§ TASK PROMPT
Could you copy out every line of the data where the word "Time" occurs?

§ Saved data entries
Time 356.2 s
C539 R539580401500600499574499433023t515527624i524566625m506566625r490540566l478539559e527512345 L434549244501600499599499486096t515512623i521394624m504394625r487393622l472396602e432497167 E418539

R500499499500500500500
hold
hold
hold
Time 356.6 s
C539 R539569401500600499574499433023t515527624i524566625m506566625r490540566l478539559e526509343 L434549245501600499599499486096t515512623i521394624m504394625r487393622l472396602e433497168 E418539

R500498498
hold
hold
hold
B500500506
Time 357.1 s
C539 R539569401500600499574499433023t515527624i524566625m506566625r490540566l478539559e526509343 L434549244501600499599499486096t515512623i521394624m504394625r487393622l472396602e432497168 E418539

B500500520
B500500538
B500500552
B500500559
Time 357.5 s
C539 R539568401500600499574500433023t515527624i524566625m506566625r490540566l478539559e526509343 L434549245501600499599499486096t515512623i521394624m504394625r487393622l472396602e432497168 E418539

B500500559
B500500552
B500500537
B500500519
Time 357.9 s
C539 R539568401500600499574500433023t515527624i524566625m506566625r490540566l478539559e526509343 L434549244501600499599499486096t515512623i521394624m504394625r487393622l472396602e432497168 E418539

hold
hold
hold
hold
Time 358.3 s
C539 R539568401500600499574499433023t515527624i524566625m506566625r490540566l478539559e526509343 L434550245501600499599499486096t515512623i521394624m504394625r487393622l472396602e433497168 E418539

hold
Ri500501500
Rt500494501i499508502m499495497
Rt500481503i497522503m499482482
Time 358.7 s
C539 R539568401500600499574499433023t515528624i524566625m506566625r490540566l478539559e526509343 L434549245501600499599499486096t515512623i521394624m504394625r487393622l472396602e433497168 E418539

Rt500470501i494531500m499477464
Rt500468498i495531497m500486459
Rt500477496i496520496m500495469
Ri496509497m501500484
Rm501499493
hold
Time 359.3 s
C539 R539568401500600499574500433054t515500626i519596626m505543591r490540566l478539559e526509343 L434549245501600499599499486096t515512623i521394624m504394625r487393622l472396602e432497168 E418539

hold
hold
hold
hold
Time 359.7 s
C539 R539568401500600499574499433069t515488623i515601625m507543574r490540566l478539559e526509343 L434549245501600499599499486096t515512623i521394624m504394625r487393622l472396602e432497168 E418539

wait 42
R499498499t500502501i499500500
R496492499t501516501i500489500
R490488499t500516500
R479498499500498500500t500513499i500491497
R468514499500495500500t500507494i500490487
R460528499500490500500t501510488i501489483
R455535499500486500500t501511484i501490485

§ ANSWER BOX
Time 356.2 s
Time 356.6 s
Time 357.1 s
Time 357.5 s
Time 357.9 s
Time 358.3 s
Time 358.7 s
Time 359.3 s
Time 359.7 s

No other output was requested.